20-30% relative degradation hits every model when you move from static-image evaluation to real-world streaming deployment on an edge device. That is the central finding from the Edge-TSR paper out of a team working on continuous roadside perception.
Benchmark Numbers Lie About Real-World Edge Performance
Conventional benchmark evaluations ignore temporal instability in streaming video, thermal throttling under sustained load, and workload-dependent performance variability. Edge-TSR tested three state-of-the-art baselines and found consistent 20-30% drops in reality versus the lab. I have seen this pattern before: a model looks great on ImageNet but chokes in production. Here the gap is quantified with real hardware.
Edge-TSR Fixes Temporal Inconsistency Without Cloud Offload
Edge-TSR runs on a single NVIDIA Jetson Orin Nano, integrating detection, tracking, fine-grained classification, and a lightweight track-aware temporal stabilization mechanism. The stabilization recovers up to 10.16% classification accuracy over per-frame inference baselines. Overhead is negligible. No cloud offload required.
Sustained Real-Time Inference Under Thermal Constraints
A 55-minute vehicular deployment over a 26 km route demonstrates sustained operation at 16.18 FPS within safe thermal limits. That is continuous, real-time roadside perception on one embedded device.

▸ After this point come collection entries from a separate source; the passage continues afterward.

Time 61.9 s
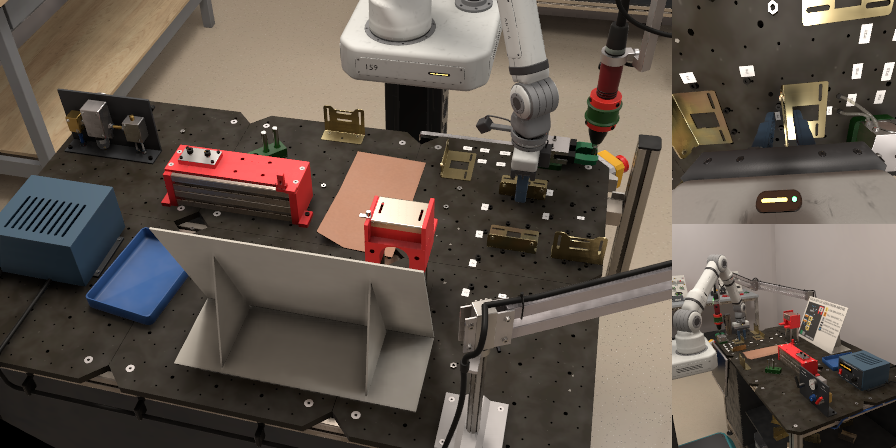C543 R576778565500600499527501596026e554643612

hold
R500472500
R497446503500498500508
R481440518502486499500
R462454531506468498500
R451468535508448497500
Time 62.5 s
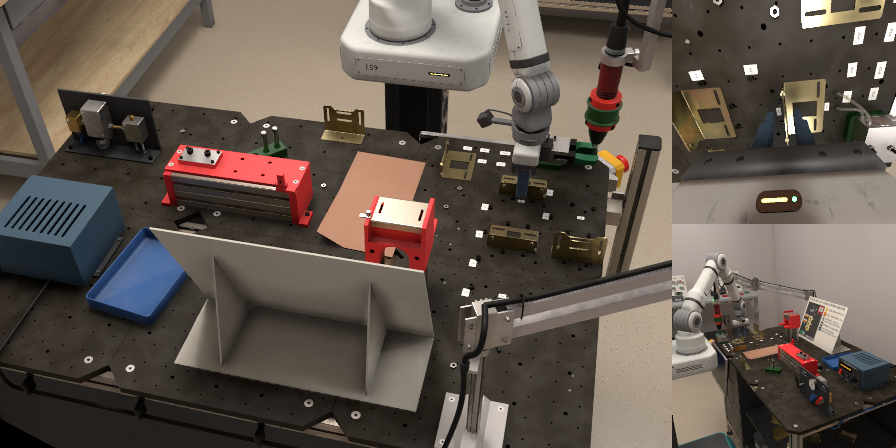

The system jointly characterizes inference quality, latency, throughput, and thermal behavior during long-duration operation - exactly the metrics that matter when your edge sensor runs for hours, not seconds.
Benchmark-centric evaluation creates a false sense of capability for edge AI. Edge-TSR shows that deployment-aware evaluation and temporal inference stabilization are not optional; they are necessary for any continuously operating edge perception system.